• bias correction;
  • climate change impacts;
  • climate uncertainty;
  • flood uncertainty;
  • high-resolution climate simulation;
  • large-scale hydrological modeling

[1] We assess future flood hazard in view of climate change at pan-European scale using a large ensemble of climate projections. The ensemble consists of simulations from 12 climate experiments conducted within the ENSEMBLES project, forced by the SRES A1B emission scenario for the period 1961–2100. Prior to driving the hydrological model LISFLOOD, climate simulations are corrected for bias in precipitation and temperature using a Quantile Mapping (QM) method. For time slices of 30 years, a Gumbel distribution is fitted by the maximum likelihood method through the simulated annual maximum discharges. Changes in extreme river flows, here exemplified by the 100-year discharge (Q100), are then analyzed with respect to a control period (1961–1990). We assess the uncertainty arising from using alternative climate experiments to force LISFLOOD and from the fitting of extreme value distributions.
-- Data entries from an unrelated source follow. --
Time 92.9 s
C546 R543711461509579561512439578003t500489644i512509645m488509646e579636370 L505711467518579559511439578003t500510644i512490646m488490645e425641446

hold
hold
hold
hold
Results show large discrepancies in the magnitude of change in Q100among the hydrological simulations for different climate experiments, with some regions even showing an opposite signal of change. Due to the low signal-to-noise ratio in some areas the projected changes showed not all to be statistically significant. Despite this, western Europe, the British Isles and northern Italy show a robust increase in future flood hazard, mainly due to a pronounced increase in extreme rainfall. A decrease inQ100, on the other hand, is projected in eastern Germany, Poland, southern Sweden and, to a lesser extent, the Baltic countries. In these areas, the signal is dominated by the strong reduction in snowmelt induced floods, which offsets the increase in average and extreme precipitation.